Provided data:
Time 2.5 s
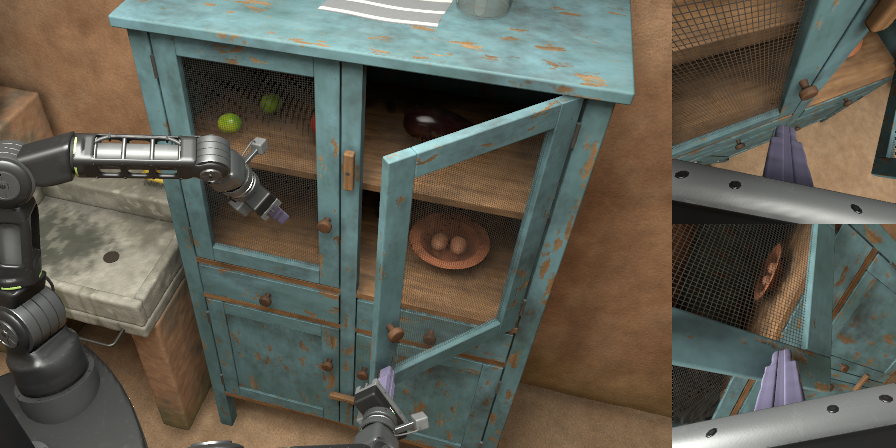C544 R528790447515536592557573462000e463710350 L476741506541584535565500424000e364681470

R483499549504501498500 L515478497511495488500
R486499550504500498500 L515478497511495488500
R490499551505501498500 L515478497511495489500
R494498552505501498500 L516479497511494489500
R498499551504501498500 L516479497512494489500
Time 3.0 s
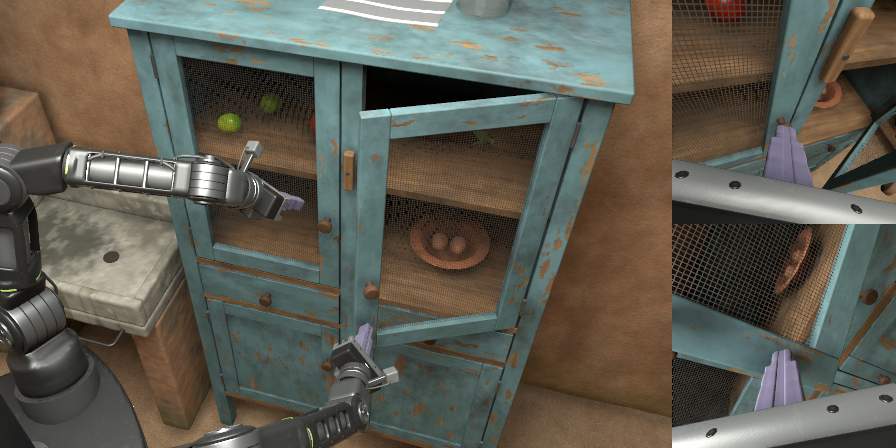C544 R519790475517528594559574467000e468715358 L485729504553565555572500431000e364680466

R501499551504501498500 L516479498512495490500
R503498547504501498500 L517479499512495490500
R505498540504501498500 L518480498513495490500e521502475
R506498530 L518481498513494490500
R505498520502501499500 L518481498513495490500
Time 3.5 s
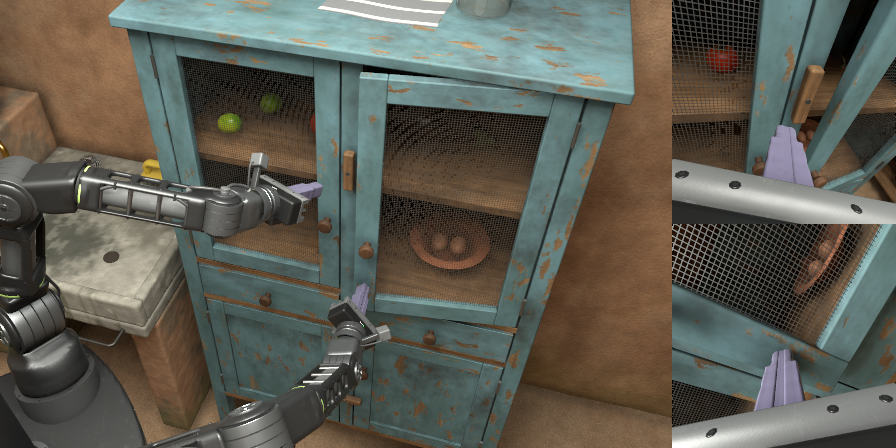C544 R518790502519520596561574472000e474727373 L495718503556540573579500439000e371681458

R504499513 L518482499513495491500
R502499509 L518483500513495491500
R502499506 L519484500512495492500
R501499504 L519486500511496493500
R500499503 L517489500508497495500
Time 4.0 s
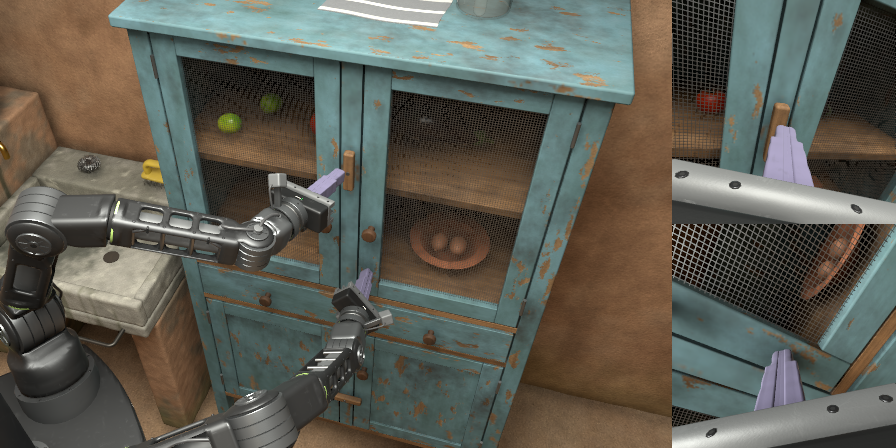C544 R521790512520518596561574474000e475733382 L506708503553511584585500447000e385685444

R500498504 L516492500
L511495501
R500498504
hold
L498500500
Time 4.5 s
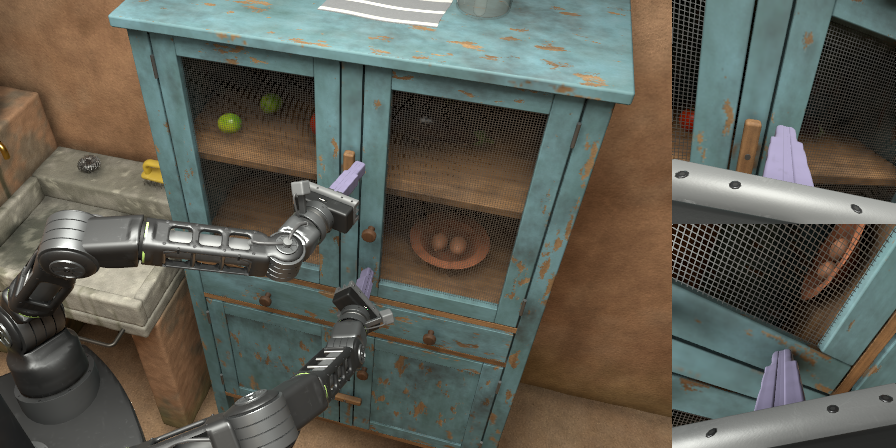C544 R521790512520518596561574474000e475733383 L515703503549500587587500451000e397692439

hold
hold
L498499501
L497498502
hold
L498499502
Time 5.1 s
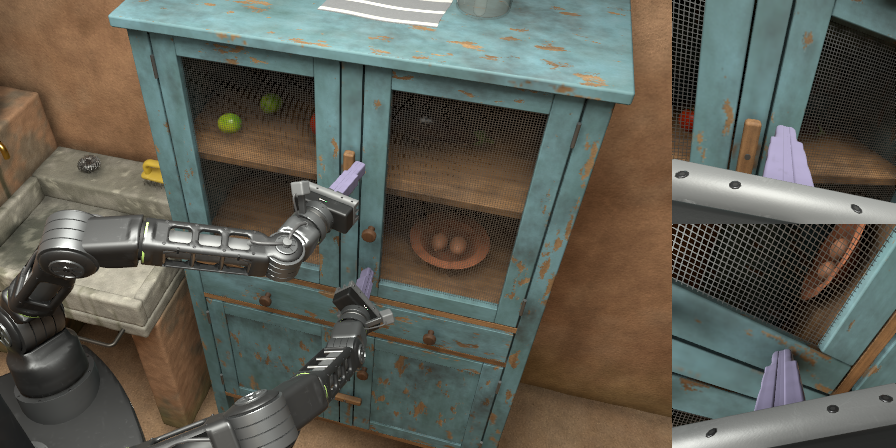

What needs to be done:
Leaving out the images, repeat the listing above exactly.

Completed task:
Time 2.5 s
C544 R528790447515536592557573462000e463710350 L476741506541584535565500424000e364681470

R483499549504501498500 L515478497511495488500
R486499550504500498500 L515478497511495488500
R490499551505501498500 L515478497511495489500
R494498552505501498500 L516479497511494489500
R498499551504501498500 L516479497512494489500
Time 3.0 s
C544 R519790475517528594559574467000e468715358 L485729504553565555572500431000e364680466

R501499551504501498500 L516479498512495490500
R503498547504501498500 L517479499512495490500
R505498540504501498500 L518480498513495490500e521502475
R506498530 L518481498513494490500
R505498520502501499500 L518481498513495490500
Time 3.5 s
C544 R518790502519520596561574472000e474727373 L495718503556540573579500439000e371681458

R504499513 L518482499513495491500
R502499509 L518483500513495491500
R502499506 L519484500512495492500
R501499504 L519486500511496493500
R500499503 L517489500508497495500
Time 4.0 s
C544 R521790512520518596561574474000e475733382 L506708503553511584585500447000e385685444

R500498504 L516492500
L511495501
R500498504
hold
L498500500
Time 4.5 s
C544 R521790512520518596561574474000e475733383 L515703503549500587587500451000e397692439

hold
hold
L498499501
L497498502
hold
L498499502
Time 5.1 s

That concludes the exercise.